When people purchase life insurance policies, they designate a beneficiary who will benefit from the policy’s proceeds. When the life insurance policyholder dies, the policy’s beneficiary then receives a payout known as the death benefit.
Yahoo Finance’s recent article entitled “Will My Beneficiaries Pay Taxes on Life Insurance?” says the big advantage of buying a life insurance policy is that, upon death, your beneficiaries can get a substantial lump sum payment without taxation, unless the amount of the life insurance pushes your estate above the applicable federal estate tax exemption. In that case, your estate will need to pay the tax.
While death benefits are usually tax-free, there are a few situations where the beneficiary of a policy may have to pay taxes on the lump sum payout. When you earn income from interest, it’s typically taxable. Therefore, if the beneficiary decides to delay the payout instead of receiving it right away, the death benefit may continue to accumulate interest. The death benefit won’t be taxed. However, the beneficiary will typically pay taxes on the additional interest.
If a policyholder decides to name their estate as the death benefit beneficiary, the estate could be subject to taxation. When you don’t designate a person as your beneficiary, the proceeds from the life insurance policy are subject to Section 2024 of the IRS code. That says if the gross estate incorporates proceeds of a life insurance policy, the value of the policy must be payable to the estate directly or indirectly or to named beneficiaries (if you had any “incidents of ownership” throughout the policy term).
The proceeds of a life insurance policy may also pass to the estate if the beneficiary dies, and there are no contingent beneficiaries. If you have a will in place, the proceeds will be paid out according to the terms of the will. If there’s no will in place, the probate court decides the way in which to distribute your assets.

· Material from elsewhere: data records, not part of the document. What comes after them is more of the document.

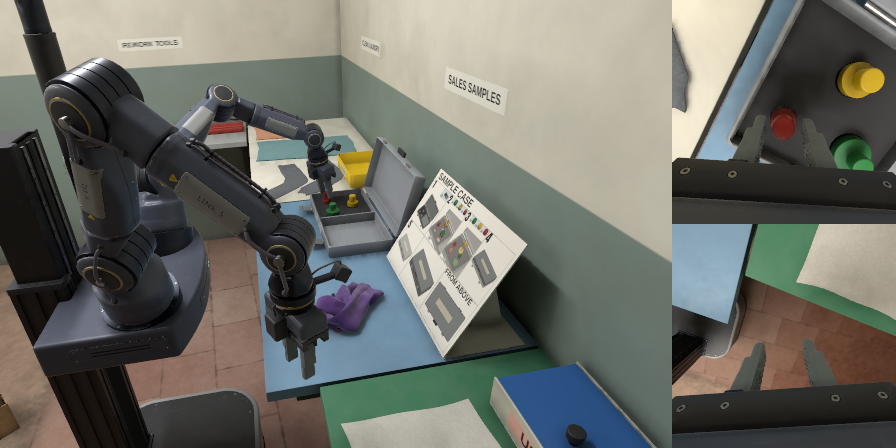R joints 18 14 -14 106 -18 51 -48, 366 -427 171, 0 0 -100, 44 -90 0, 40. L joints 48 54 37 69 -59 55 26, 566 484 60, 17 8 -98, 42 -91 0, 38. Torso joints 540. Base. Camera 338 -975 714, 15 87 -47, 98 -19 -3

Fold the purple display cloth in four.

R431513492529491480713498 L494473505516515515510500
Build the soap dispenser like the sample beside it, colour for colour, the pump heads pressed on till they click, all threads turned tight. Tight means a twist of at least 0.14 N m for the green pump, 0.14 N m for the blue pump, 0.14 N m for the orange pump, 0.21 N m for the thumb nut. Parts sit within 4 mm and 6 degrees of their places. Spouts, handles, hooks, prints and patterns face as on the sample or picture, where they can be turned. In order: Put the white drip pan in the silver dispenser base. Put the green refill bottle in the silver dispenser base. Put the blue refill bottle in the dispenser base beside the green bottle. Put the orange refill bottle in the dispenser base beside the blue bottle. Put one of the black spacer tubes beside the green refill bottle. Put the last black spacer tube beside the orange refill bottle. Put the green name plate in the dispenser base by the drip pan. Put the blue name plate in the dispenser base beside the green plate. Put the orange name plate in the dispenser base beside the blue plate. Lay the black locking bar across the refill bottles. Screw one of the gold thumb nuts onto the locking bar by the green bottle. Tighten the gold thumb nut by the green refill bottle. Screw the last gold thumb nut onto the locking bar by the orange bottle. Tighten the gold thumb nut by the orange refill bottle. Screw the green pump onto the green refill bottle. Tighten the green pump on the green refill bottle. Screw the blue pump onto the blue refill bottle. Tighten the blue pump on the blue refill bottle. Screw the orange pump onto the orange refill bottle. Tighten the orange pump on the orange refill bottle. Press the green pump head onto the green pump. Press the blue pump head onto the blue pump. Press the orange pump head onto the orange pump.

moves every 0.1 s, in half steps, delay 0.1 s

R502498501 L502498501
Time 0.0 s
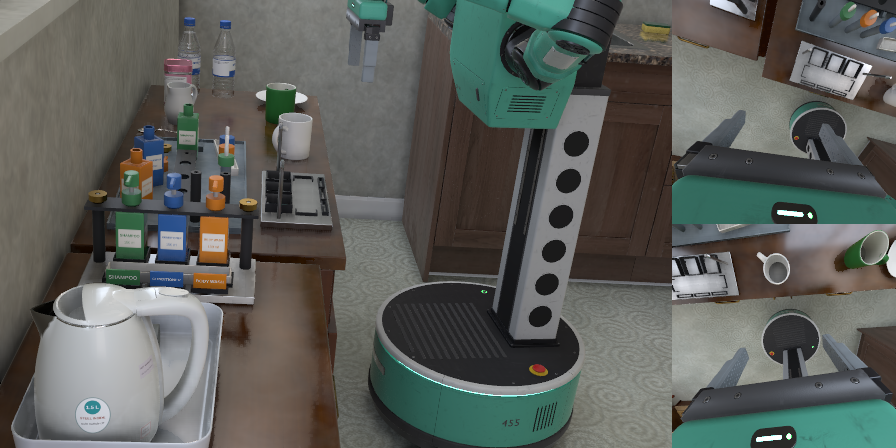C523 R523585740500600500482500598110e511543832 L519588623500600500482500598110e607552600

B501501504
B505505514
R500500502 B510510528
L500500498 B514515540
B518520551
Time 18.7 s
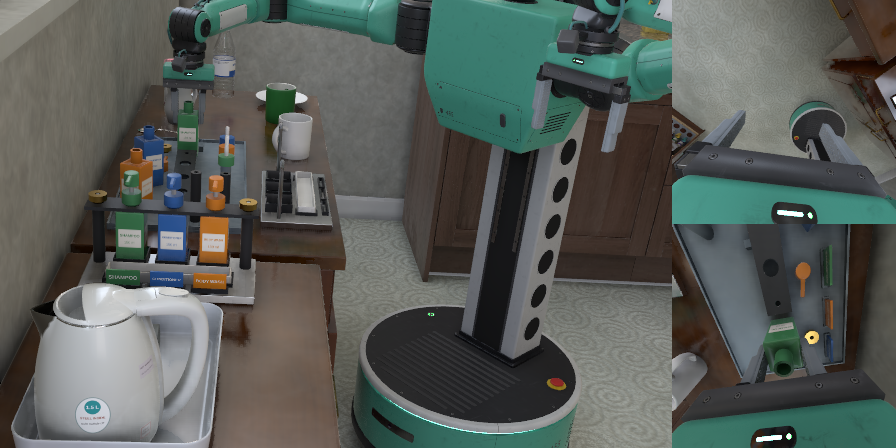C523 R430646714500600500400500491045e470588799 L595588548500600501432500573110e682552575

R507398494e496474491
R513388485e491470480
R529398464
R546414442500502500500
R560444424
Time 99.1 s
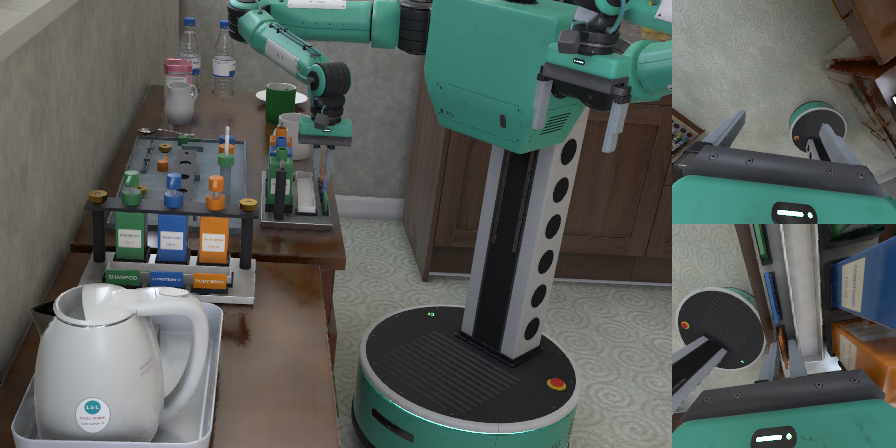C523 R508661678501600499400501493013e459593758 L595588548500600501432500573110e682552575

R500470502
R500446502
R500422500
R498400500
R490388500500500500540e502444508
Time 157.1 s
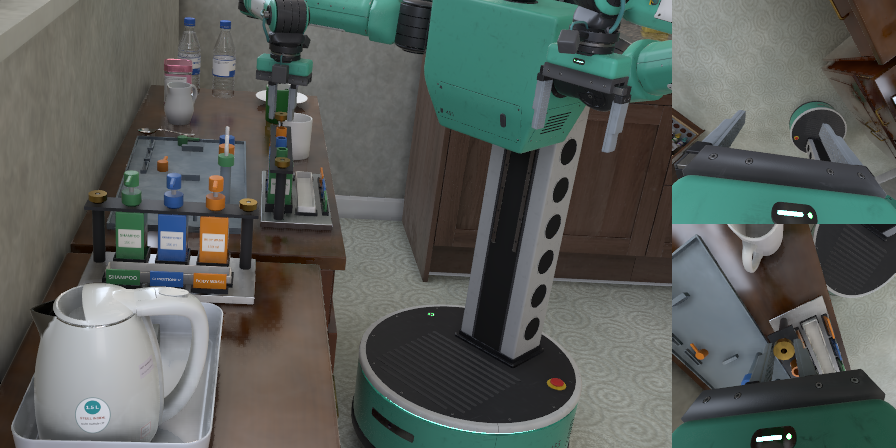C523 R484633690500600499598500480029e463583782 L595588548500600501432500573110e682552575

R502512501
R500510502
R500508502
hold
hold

The individual insured on a life insurance policy and the policyholder are usually the same person. The policyholder then names a beneficiary. However, a gift tax may apply if the insured, the policyholder and the beneficiary are three different parties. Because the IRS assumes the death benefit was a gift from the policyholder to the beneficiary, you might have to pay gift taxes on the death benefit.
Beneficiaries usually won’t have to pay taxes on life insurance proceeds. However, some situations can result in a taxable event. Be sure that your beneficiary designations are clearly outlined in the policy to avoid taxation.
Reference: Yahoo Finance (Jan. 17, 2023) “Will My Beneficiaries Pay Taxes on Life Insurance?”